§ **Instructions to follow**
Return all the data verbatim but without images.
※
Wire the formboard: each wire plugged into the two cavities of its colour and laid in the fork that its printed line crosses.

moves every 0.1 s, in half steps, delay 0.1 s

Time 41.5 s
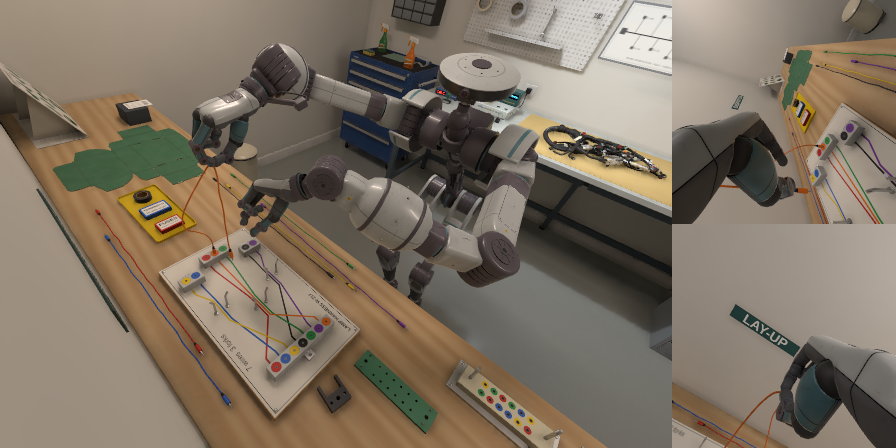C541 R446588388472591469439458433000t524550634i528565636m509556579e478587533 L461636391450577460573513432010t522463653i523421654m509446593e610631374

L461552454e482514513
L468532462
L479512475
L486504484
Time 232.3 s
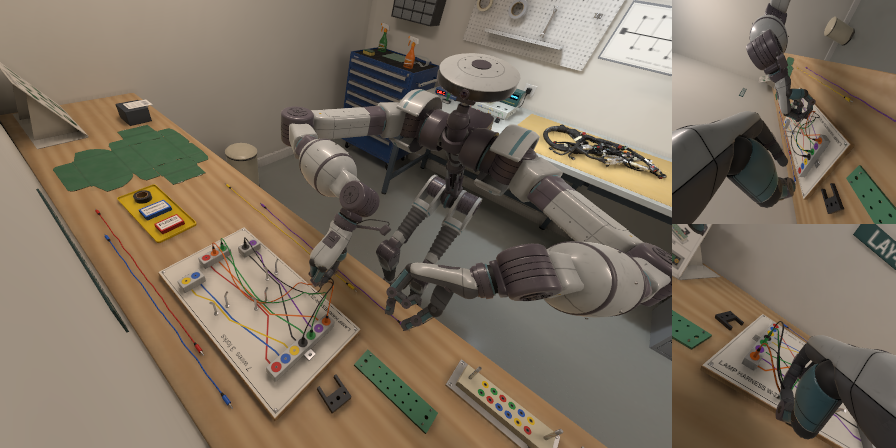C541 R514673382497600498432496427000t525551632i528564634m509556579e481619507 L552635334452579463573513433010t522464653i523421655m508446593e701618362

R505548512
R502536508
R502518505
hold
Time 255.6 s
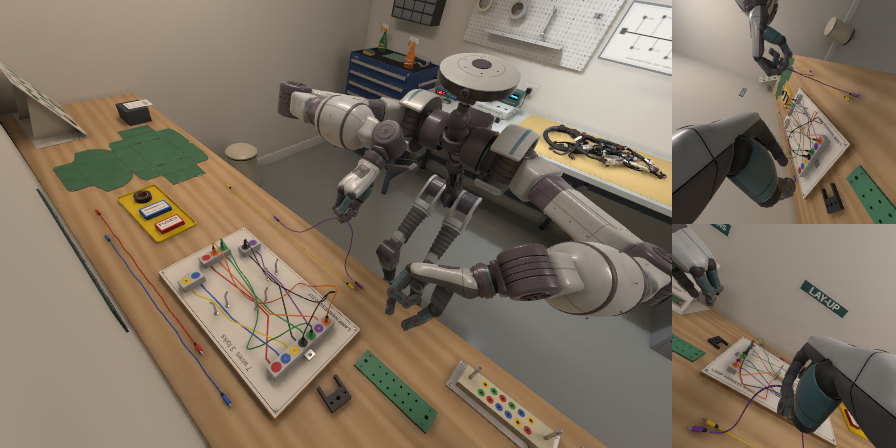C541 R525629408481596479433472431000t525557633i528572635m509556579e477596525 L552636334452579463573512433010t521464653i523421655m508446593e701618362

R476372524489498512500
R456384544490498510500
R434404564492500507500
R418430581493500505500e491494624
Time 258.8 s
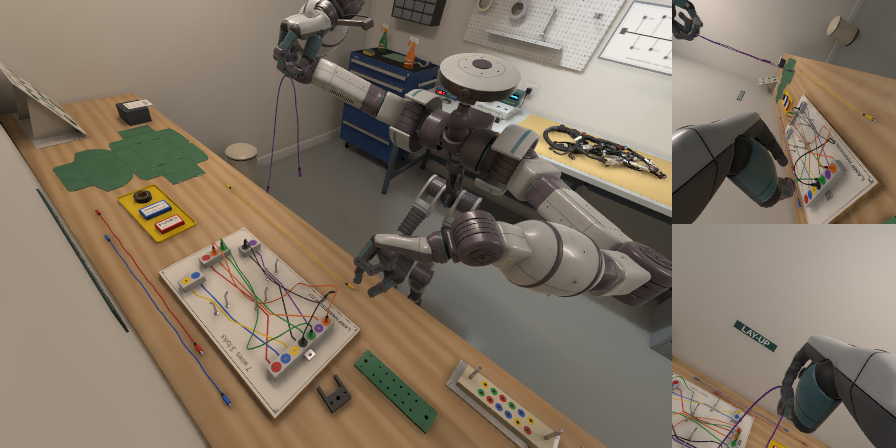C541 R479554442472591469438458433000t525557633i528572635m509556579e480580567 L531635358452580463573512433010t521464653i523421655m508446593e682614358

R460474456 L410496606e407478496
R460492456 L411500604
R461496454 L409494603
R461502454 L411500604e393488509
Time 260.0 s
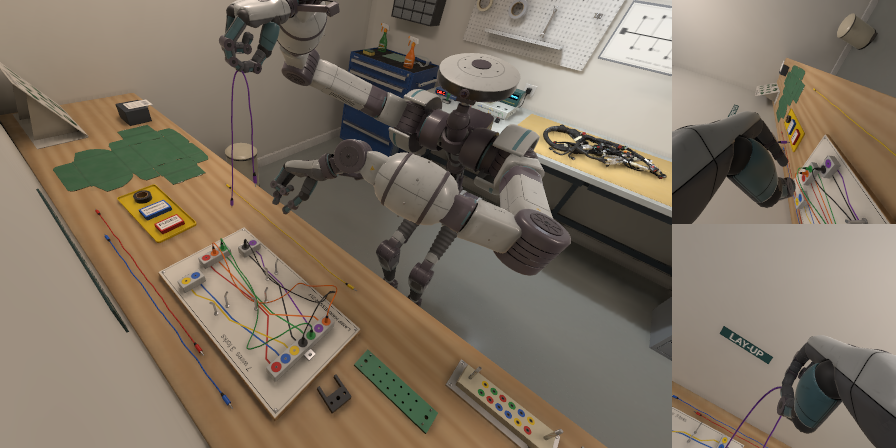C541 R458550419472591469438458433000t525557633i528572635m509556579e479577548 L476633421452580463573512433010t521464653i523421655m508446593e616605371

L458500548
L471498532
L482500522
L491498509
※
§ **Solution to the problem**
Wire the formboard: each wire plugged into the two cavities of its colour and laid in the fork that its printed line crosses.

moves every 0.1 s, in half steps, delay 0.1 s

Time 41.5 s
C541 R446588388472591469439458433000t524550634i528565636m509556579e478587533 L461636391450577460573513432010t522463653i523421654m509446593e610631374

L461552454e482514513
L468532462
L479512475
L486504484
Time 232.3 s
C541 R514673382497600498432496427000t525551632i528564634m509556579e481619507 L552635334452579463573513433010t522464653i523421655m508446593e701618362

R505548512
R502536508
R502518505
hold
Time 255.6 s
C541 R525629408481596479433472431000t525557633i528572635m509556579e477596525 L552636334452579463573512433010t521464653i523421655m508446593e701618362

R476372524489498512500
R456384544490498510500
R434404564492500507500
R418430581493500505500e491494624
Time 258.8 s
C541 R479554442472591469438458433000t525557633i528572635m509556579e480580567 L531635358452580463573512433010t521464653i523421655m508446593e682614358

R460474456 L410496606e407478496
R460492456 L411500604
R461496454 L409494603
R461502454 L411500604e393488509
Time 260.0 s
C541 R458550419472591469438458433000t525557633i528572635m509556579e479577548 L476633421452580463573512433010t521464653i523421655m508446593e616605371

L458500548
L471498532
L482500522
L491498509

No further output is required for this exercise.